Kritis

258 23 0
                                    

Elzie duduk termenung di depan ruang operasi. Butuh beberapa saat untuk mereka menunggu agar Mahen dapat segera dapat pertolongan lebih dari pihak rumah sakit.

Remaja itu menoleh ke arah Harsel yang hanya melamun sambil menyandarkan kepalanya ke dinding yang terasa dingin.

"Kak, gue mau ke ayah dulu, ya?"

Harsel melirik sekilas, ia mengangguk singkat bersamaan dengan raut kesedihannya.

Lantas, Elzie pun segera berjalan menuju parkiran mobil.
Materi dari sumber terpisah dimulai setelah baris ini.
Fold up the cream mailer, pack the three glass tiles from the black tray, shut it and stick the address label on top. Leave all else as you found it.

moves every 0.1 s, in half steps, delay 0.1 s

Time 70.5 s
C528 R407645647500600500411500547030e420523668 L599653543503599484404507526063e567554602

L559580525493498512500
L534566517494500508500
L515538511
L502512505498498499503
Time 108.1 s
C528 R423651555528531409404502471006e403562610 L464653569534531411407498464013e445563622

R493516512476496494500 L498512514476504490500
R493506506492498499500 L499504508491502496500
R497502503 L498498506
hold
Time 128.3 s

Ia lihat, ayahnya yang baru menyelesaikan beberapa hal di dalam rs masih sibuk menghisap rokok dekat tempat pembuangan sampah.

"Ayah." Panggil Elzie mendekat.

Pria paruh baya tersebut seketika menjatuhkan rokoknya lalu ia injak, tak mau asma anak bungsunya kambuh saat ini.

"Kenapa?"

"Ayah tau kenapa bang Mahen bisa di sini?" Elzie bertanya meski sedikit takut dengan tanggapan sang ayah.

"Memang kakak mu itu gak ngasih tau?" Jawabnya dengan ketus. Membuat Elzie bungkam dan menunduk dalam.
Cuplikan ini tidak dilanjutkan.